Analysis of a surface response design

What is an analysis of surface response design?

The analysis of a surface response design uses the same statistical and conceptual framework as linear regression. The main difference comes from the model that is used. 

Options for the Analysis of surface response design in XLSTAT

Responses optimization and desirability

In the case of many response values y1, ..., ym​ it is possible to optimize each response value individually and to create a combined desirability function and analyze its values. Proposed by Derringer and Suich (1980), this approach is to first convert each response yi​ into an individual desirability function di​ that varies over the range 0 ≤ di​ ≤1.

When yi​ has reached its target, then di​ = 1. If yi​ is outside an acceptable region around the target, then di = 0. Between these two extreme cases, intermediate values of di​ exist as shown below.

The 3 different optimization cases for di​ are present with the following definitions:

• L = lower value. Every value smaller than L has di​ = 0

• U = upper value. Every value bigger than U has di​ = 0.

• T(L) = left target value.

• T(R) = right target value. Every value between T(L) and T(R) has di​=1.

• s, t = weighting parameters that define the shape of the optimization function between L and T(L) and T(R) and U

Interactions / Level

In the Responses tab, it is possible to activate an option if you want to include interactions in the model then enter the maximum interaction level (value between 1 and 4).

Results for Analysis of surface response design in XLSTAT

Variables information: This table shows the information about the factors. For each factor the short name, long name, unit and physical unit are displayed.

Responses optimization: This table gives the 5 best solutions obtained during the responses optimization.

Goodness of fit statistics: The statistics relating to the fitting of the regression model are shown in this table (R², MSE, Cp, AIC, SBC, MAPE, etc). 

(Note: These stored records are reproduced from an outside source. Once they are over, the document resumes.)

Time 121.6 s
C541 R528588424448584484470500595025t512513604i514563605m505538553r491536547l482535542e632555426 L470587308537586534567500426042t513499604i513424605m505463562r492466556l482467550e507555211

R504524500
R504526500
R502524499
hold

The analysis of variance table is used to evaluate the explanatory power of the explanatory variables. Where the constant of the model is not set to a given value, the explanatory power is evaluated by comparing the fit (as regards least squares) of the final model with the fit of the rudimentary model including only a constant equal to the mean of the dependent variable. Where the constant of the model is set, the comparison is made with respect to the model for which the dependent variable is equal to the constant which has been set.

If the Type I/II/III SS (SS: Sum of Squares) is activated, the corresponding tables are displayed.

The parameters of the model table displays the estimate of the parameters, the corresponding standard error, the Student’s t, the corresponding probability, as well as the confidence interval

The equation of the model is then displayed to make it easier to read or re-use the model.

The table of standardized coefficients (also called beta coefficients) are used to compare the relative weights of the variables. The higher the absolute value of a coefficient, the more important the weight of the corresponding variable. When the confidence interval around standardized coefficients has value 0 (this can be easily seen on the chart of standardized coefficients), the weight of a variable in the model is not significant.

The predictions and residuals table shows, for each observation, its weight, the value of the qualitative explanatory variable, if there is only one, the observed value of the dependent variable, the model's prediction, the residuals, the confidence intervals together with the fitted prediction and Cook's D if the corresponding options have been activated in the dialog box. Two types of confidence interval are displayed: a confidence interval around the mean (corresponding to the case where the prediction would be made for an infinite number of observations with a set of given values for the explanatory variables) and an interval around the isolated prediction (corresponding to the case of an isolated prediction for the values given for the explanatory variables). The second interval is always greater than the first, the random values being larger.

The charts which follow show the results mentioned above. If there is only one explanatory variable in the model, the first chart displayed shows the observed values, the regression line and both types of confidence interval around the predictions. The second chart shows the standardized residuals as a function of the explanatory variable. In principle, the residuals should be distributed randomly around the X-axis. If there is a trend or a shape, this shows a problem with the model.

The three charts displayed next respectively show the evolution of the standardized residuals as a function of the dependent variable, the distance between the predictions and the observations (for an ideal model, the points would all be on the bisector), and the standardized residuals on a bar chart. The last chart quickly shows if an abnormal number of values are outside the interval ]-2, 2[]−2,2[ given that the latter, assuming that the sample is normally distributed, should contain about 95% of the data.

Then the contour plot is displayed, if the design has two factors and the corresponding option is activated. The contour plot is shown as a two dimensional projection and as a 3D chart. Using these charts it is possible to analyze the dependence of the two factors simultaneously.

Then the trace plots are displayed, if the corresponding option is activated. The trace plots show for each factor the response variable as a function of the factor. All other factors are set to their mean value. These charts are shown in two options: with the standardized factors and with the factors in original values. Using these plots the dependence of a response on a given factor can be analyzed.